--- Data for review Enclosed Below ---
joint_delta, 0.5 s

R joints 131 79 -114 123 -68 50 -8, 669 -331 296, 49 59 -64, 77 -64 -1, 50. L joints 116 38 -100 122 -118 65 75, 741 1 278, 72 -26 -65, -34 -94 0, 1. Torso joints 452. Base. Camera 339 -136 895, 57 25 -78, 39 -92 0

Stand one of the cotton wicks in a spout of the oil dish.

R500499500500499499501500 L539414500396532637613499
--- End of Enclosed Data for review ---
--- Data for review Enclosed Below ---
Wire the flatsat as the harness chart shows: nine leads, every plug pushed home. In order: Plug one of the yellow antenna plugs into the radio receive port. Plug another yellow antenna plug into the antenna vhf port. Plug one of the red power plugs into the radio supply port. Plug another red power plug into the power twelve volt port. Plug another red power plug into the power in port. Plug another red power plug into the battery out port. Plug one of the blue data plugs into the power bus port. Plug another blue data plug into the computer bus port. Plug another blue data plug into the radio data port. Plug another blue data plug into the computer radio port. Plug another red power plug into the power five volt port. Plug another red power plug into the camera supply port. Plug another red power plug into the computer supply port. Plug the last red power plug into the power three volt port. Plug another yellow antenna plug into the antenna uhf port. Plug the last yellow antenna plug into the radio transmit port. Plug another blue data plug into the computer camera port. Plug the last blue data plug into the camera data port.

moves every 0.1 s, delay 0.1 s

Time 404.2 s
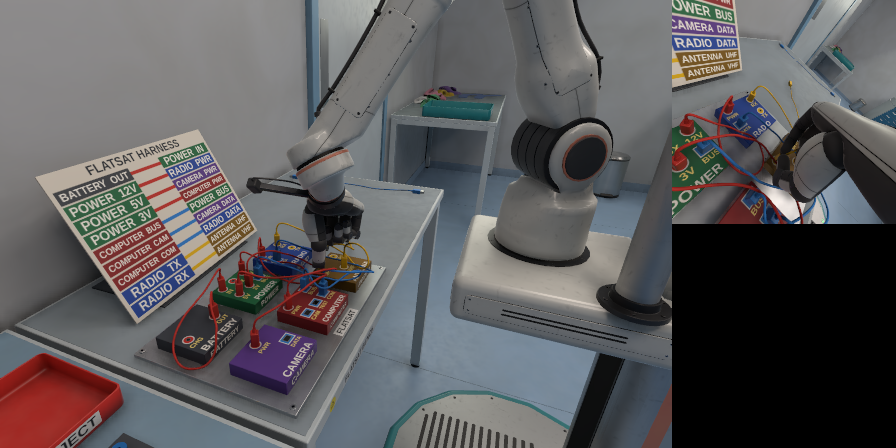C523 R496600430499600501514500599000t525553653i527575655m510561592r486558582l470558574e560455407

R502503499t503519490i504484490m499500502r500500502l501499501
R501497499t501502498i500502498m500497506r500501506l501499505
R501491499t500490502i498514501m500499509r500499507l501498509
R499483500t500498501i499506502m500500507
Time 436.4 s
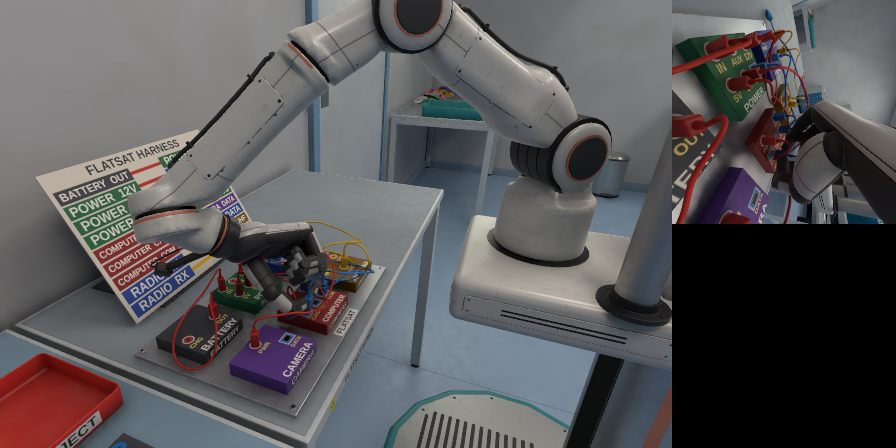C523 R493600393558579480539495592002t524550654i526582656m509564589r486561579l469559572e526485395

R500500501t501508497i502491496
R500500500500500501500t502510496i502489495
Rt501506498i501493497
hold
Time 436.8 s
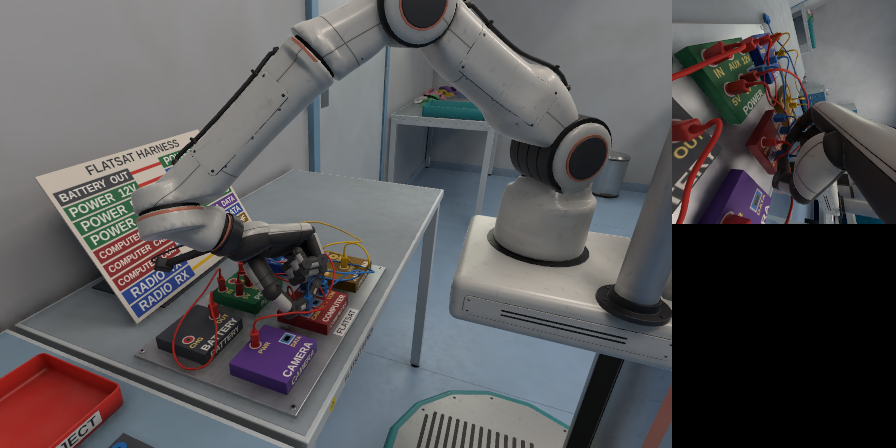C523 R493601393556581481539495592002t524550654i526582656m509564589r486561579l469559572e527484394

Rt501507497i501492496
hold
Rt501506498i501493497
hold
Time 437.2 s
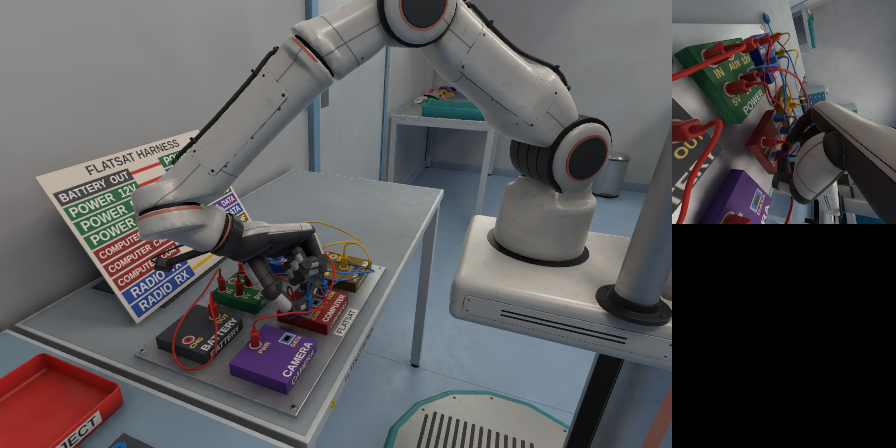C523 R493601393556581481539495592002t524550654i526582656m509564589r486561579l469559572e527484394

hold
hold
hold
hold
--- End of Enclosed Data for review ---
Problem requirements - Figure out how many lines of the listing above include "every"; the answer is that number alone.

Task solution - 2